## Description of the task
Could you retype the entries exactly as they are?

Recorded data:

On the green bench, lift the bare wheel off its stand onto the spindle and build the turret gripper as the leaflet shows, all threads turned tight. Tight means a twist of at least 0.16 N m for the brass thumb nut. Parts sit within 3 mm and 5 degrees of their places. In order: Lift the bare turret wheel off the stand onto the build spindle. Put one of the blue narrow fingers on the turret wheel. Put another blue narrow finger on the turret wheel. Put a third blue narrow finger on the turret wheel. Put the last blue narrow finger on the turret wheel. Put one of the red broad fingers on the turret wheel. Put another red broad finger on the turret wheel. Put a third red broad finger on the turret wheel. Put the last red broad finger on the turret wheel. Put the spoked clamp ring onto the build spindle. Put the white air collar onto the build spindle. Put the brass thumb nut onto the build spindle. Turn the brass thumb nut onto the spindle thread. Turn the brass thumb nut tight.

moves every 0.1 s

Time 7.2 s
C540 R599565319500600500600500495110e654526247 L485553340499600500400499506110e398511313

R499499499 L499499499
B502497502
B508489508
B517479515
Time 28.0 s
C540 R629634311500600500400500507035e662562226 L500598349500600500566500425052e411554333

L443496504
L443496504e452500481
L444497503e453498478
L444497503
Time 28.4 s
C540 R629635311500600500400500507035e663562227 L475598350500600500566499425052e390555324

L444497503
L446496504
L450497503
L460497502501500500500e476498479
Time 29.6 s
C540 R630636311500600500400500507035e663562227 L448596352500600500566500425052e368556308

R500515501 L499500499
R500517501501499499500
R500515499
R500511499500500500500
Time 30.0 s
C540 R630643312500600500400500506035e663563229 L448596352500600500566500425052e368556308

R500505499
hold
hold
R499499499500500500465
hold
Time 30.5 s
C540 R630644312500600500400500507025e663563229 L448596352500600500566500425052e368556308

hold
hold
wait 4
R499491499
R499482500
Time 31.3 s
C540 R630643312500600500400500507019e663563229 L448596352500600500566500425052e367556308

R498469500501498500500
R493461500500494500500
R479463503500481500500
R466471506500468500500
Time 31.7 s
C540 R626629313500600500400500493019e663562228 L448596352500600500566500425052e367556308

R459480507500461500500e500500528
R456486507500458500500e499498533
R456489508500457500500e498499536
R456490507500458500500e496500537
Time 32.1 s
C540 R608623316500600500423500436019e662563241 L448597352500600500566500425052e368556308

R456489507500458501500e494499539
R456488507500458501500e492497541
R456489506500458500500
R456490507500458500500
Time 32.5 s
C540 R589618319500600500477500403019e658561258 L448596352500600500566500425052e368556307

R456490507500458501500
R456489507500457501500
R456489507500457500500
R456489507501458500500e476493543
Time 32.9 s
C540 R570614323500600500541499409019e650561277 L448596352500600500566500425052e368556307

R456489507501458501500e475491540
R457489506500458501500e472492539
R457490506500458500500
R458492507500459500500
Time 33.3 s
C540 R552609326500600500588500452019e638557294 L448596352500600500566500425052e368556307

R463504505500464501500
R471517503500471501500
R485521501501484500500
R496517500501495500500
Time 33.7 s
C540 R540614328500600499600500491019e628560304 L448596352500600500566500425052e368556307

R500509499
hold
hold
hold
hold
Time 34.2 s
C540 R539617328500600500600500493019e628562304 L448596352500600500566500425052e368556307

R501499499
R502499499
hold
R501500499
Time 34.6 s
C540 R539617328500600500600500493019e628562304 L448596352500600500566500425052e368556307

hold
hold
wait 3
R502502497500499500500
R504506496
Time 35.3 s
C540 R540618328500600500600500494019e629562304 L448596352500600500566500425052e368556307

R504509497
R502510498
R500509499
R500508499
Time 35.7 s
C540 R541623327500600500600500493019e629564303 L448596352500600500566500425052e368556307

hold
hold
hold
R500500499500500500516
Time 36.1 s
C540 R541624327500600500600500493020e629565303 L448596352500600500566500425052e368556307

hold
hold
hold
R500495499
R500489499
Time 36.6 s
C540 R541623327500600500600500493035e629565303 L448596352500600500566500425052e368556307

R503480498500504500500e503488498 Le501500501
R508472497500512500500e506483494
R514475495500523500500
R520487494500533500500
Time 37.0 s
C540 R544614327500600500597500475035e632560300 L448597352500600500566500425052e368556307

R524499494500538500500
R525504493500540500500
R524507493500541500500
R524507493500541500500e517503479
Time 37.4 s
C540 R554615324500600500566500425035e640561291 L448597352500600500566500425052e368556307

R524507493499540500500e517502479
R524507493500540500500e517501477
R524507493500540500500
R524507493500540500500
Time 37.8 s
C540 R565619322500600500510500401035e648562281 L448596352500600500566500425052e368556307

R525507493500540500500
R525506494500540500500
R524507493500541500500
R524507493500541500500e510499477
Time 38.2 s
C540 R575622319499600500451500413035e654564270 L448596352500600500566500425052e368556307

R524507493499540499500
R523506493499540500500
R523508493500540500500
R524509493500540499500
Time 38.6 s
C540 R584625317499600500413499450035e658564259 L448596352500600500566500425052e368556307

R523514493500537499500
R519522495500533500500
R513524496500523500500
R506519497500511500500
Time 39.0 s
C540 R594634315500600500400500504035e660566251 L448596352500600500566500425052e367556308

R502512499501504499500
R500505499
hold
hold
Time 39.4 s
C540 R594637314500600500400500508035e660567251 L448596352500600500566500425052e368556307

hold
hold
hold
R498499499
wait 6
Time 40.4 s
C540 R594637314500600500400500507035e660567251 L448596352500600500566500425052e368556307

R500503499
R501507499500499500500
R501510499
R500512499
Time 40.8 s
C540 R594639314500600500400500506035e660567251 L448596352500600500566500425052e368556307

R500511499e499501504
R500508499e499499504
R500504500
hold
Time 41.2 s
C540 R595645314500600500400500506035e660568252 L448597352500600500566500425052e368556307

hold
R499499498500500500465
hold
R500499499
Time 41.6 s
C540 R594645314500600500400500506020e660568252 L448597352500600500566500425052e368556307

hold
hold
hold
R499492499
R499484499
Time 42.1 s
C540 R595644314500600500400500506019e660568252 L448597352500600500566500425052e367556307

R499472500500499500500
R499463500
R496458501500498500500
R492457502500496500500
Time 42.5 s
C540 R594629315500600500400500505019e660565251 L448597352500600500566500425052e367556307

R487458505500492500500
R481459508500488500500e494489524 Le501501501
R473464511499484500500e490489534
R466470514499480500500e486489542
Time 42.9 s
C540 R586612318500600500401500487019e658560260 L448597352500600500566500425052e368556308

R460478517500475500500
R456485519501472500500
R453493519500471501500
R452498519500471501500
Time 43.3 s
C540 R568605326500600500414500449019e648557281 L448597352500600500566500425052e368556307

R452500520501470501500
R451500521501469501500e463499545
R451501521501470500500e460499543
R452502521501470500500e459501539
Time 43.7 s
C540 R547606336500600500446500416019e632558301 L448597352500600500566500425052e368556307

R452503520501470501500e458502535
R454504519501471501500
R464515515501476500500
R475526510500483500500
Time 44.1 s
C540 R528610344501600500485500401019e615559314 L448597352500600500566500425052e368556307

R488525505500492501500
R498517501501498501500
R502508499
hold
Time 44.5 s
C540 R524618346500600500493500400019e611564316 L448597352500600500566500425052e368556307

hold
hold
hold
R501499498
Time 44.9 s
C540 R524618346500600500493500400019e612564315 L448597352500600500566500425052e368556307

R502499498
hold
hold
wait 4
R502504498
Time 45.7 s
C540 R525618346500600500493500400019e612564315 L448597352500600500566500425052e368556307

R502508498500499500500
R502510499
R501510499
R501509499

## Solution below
On the green bench, lift the bare wheel off its stand onto the spindle and build the turret gripper as the leaflet shows, all threads turned tight. Tight means a twist of at least 0.16 N m for the brass thumb nut. Parts sit within 3 mm and 5 degrees of their places. In order: Lift the bare turret wheel off the stand onto the build spindle. Put one of the blue narrow fingers on the turret wheel. Put another blue narrow finger on the turret wheel. Put a third blue narrow finger on the turret wheel. Put the last blue narrow finger on the turret wheel. Put one of the red broad fingers on the turret wheel. Put another red broad finger on the turret wheel. Put a third red broad finger on the turret wheel. Put the last red broad finger on the turret wheel. Put the spoked clamp ring onto the build spindle. Put the white air collar onto the build spindle. Put the brass thumb nut onto the build spindle. Turn the brass thumb nut onto the spindle thread. Turn the brass thumb nut tight.

moves every 0.1 s

Time 7.2 s
C540 R599565319500600500600500495110e654526247 L485553340499600500400499506110e398511313

R499499499 L499499499
B502497502
B508489508
B517479515
Time 28.0 s
C540 R629634311500600500400500507035e662562226 L500598349500600500566500425052e411554333

L443496504
L443496504e452500481
L444497503e453498478
L444497503
Time 28.4 s
C540 R629635311500600500400500507035e663562227 L475598350500600500566499425052e390555324

L444497503
L446496504
L450497503
L460497502501500500500e476498479
Time 29.6 s
C540 R630636311500600500400500507035e663562227 L448596352500600500566500425052e368556308

R500515501 L499500499
R500517501501499499500
R500515499
R500511499500500500500
Time 30.0 s
C540 R630643312500600500400500506035e663563229 L448596352500600500566500425052e368556308

R500505499
hold
hold
R499499499500500500465
hold
Time 30.5 s
C540 R630644312500600500400500507025e663563229 L448596352500600500566500425052e368556308

hold
hold
wait 4
R499491499
R499482500
Time 31.3 s
C540 R630643312500600500400500507019e663563229 L448596352500600500566500425052e367556308

R498469500501498500500
R493461500500494500500
R479463503500481500500
R466471506500468500500
Time 31.7 s
C540 R626629313500600500400500493019e663562228 L448596352500600500566500425052e367556308

R459480507500461500500e500500528
R456486507500458500500e499498533
R456489508500457500500e498499536
R456490507500458500500e496500537
Time 32.1 s
C540 R608623316500600500423500436019e662563241 L448597352500600500566500425052e368556308

R456489507500458501500e494499539
R456488507500458501500e492497541
R456489506500458500500
R456490507500458500500
Time 32.5 s
C540 R589618319500600500477500403019e658561258 L448596352500600500566500425052e368556307

R456490507500458501500
R456489507500457501500
R456489507500457500500
R456489507501458500500e476493543
Time 32.9 s
C540 R570614323500600500541499409019e650561277 L448596352500600500566500425052e368556307

R456489507501458501500e475491540
R457489506500458501500e472492539
R457490506500458500500
R458492507500459500500
Time 33.3 s
C540 R552609326500600500588500452019e638557294 L448596352500600500566500425052e368556307

R463504505500464501500
R471517503500471501500
R485521501501484500500
R496517500501495500500
Time 33.7 s
C540 R540614328500600499600500491019e628560304 L448596352500600500566500425052e368556307

R500509499
hold
hold
hold
hold
Time 34.2 s
C540 R539617328500600500600500493019e628562304 L448596352500600500566500425052e368556307

R501499499
R502499499
hold
R501500499
Time 34.6 s
C540 R539617328500600500600500493019e628562304 L448596352500600500566500425052e368556307

hold
hold
wait 3
R502502497500499500500
R504506496
Time 35.3 s
C540 R540618328500600500600500494019e629562304 L448596352500600500566500425052e368556307

R504509497
R502510498
R500509499
R500508499
Time 35.7 s
C540 R541623327500600500600500493019e629564303 L448596352500600500566500425052e368556307

hold
hold
hold
R500500499500500500516
Time 36.1 s
C540 R541624327500600500600500493020e629565303 L448596352500600500566500425052e368556307

hold
hold
hold
R500495499
R500489499
Time 36.6 s
C540 R541623327500600500600500493035e629565303 L448596352500600500566500425052e368556307

R503480498500504500500e503488498 Le501500501
R508472497500512500500e506483494
R514475495500523500500
R520487494500533500500
Time 37.0 s
C540 R544614327500600500597500475035e632560300 L448597352500600500566500425052e368556307

R524499494500538500500
R525504493500540500500
R524507493500541500500
R524507493500541500500e517503479
Time 37.4 s
C540 R554615324500600500566500425035e640561291 L448597352500600500566500425052e368556307

R524507493499540500500e517502479
R524507493500540500500e517501477
R524507493500540500500
R524507493500540500500
Time 37.8 s
C540 R565619322500600500510500401035e648562281 L448596352500600500566500425052e368556307

R525507493500540500500
R525506494500540500500
R524507493500541500500
R524507493500541500500e510499477
Time 38.2 s
C540 R575622319499600500451500413035e654564270 L448596352500600500566500425052e368556307

R524507493499540499500
R523506493499540500500
R523508493500540500500
R524509493500540499500
Time 38.6 s
C540 R584625317499600500413499450035e658564259 L448596352500600500566500425052e368556307

R523514493500537499500
R519522495500533500500
R513524496500523500500
R506519497500511500500
Time 39.0 s
C540 R594634315500600500400500504035e660566251 L448596352500600500566500425052e367556308

R502512499501504499500
R500505499
hold
hold
Time 39.4 s
C540 R594637314500600500400500508035e660567251 L448596352500600500566500425052e368556307

hold
hold
hold
R498499499
wait 6
Time 40.4 s
C540 R594637314500600500400500507035e660567251 L448596352500600500566500425052e368556307

R500503499
R501507499500499500500
R501510499
R500512499
Time 40.8 s
C540 R594639314500600500400500506035e660567251 L448596352500600500566500425052e368556307

R500511499e499501504
R500508499e499499504
R500504500
hold
Time 41.2 s
C540 R595645314500600500400500506035e660568252 L448597352500600500566500425052e368556307

hold
R499499498500500500465
hold
R500499499
Time 41.6 s
C540 R594645314500600500400500506020e660568252 L448597352500600500566500425052e368556307

hold
hold
hold
R499492499
R499484499
Time 42.1 s
C540 R595644314500600500400500506019e660568252 L448597352500600500566500425052e367556307

R499472500500499500500
R499463500
R496458501500498500500
R492457502500496500500
Time 42.5 s
C540 R594629315500600500400500505019e660565251 L448597352500600500566500425052e367556307

R487458505500492500500
R481459508500488500500e494489524 Le501501501
R473464511499484500500e490489534
R466470514499480500500e486489542
Time 42.9 s
C540 R586612318500600500401500487019e658560260 L448597352500600500566500425052e368556308

R460478517500475500500
R456485519501472500500
R453493519500471501500
R452498519500471501500
Time 43.3 s
C540 R568605326500600500414500449019e648557281 L448597352500600500566500425052e368556307

R452500520501470501500
R451500521501469501500e463499545
R451501521501470500500e460499543
R452502521501470500500e459501539
Time 43.7 s
C540 R547606336500600500446500416019e632558301 L448597352500600500566500425052e368556307

R452503520501470501500e458502535
R454504519501471501500
R464515515501476500500
R475526510500483500500
Time 44.1 s
C540 R528610344501600500485500401019e615559314 L448597352500600500566500425052e368556307

R488525505500492501500
R498517501501498501500
R502508499
hold
Time 44.5 s
C540 R524618346500600500493500400019e611564316 L448597352500600500566500425052e368556307

hold
hold
hold
R501499498
Time 44.9 s
C540 R524618346500600500493500400019e612564315 L448597352500600500566500425052e368556307

R502499498
hold
hold
wait 4
R502504498
Time 45.7 s
C540 R525618346500600500493500400019e612564315 L448597352500600500566500425052e368556307

R502508498500499500500
R502510499
R501510499
R501509499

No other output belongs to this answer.